SiliconSky GPS designs ground-breaking asthma inhaler siliconskygps.com
RED LODGE—With completion of the design, development and beta-manufacturing of the first-of-its-kind GPS-enabled inhaler, SiliconSky GPS is helping a University of Wisconsin epidemiologist and inventor better understand critical triggers of asthma.
The technology enables indoor and outdoor tracking of inhaler-use trends, such as the exact time and geographic location of the asthma attack. In the pilot program, which is being funded by the Center for Disease Control, data is being relayed back to the scientist’s lab where it is compiled, managed and interpreted. A larger study will follow if the inhaler performs as expected.
SiliconSky GPS, which spent just six months on development of the beta product, hopes to continue to be part of its development.
“We put in a proposal to work on the next phase of development of the inhaler and are hoping for a larger scale production run once the pilot program has proved successful,” said Edward Olson, CEO of SiliconSky GPS.

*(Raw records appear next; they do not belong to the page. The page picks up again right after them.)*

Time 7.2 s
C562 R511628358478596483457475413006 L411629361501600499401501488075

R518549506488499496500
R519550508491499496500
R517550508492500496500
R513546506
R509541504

The GPS inhaler is the latest in a long-line of innovative products brought to life by the GPS integrator and product design consulting firm. Olson’s past experience includes involvement in the design and engineering of the Hertz Never-Lost in-car navigation system by Magellan, the SkyGolf and SkyCaddie rangefinders by SkyHawke Technology and John Deere’s Starfire ag-navigation systems.

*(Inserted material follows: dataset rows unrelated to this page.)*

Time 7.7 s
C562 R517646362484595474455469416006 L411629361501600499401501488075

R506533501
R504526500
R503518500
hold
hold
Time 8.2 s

SiliconSky GPS opened its Red Lodge facility in 2006 when Olson and his wife, Jeannine Haugan, decided to move home to Montana and start a family. Because most of their clients are geographically dispersed, the couple knew that location wasn’t a major factor in their success. Montana provided everything they needed to maintain and develop business relationships.

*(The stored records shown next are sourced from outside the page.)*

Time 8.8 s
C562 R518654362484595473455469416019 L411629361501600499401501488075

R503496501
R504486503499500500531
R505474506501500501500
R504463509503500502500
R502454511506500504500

“We travel about 25 percent of the year. The rest of our work with clients is done over email, teleconferencing and videoconferencing,” said Haugen.
SiliconSky GPS handles three to four major client projects a year. Often, the projects come from corporations that have GPS integration capabilities in-house but that need additional expertise to turn a project around quickly.
“We are one of only a few GPS integrators that functions as a small business, so we had a very good niche market to relocate back to Montana,” Haugen said.
Olson and Haugen hope to hire one to two employees in the next year. They will also bring in other expertise on a contract basis as needed, something they’ve done in the past. For example, an MSU instructor and a grad student were brought in to help with the design of the inhaler.
“We’d really like to be able to hire engineering graduates from Montana schools who want to stay in the state. It is one of our goals to grow our business using local talent,” Olson said.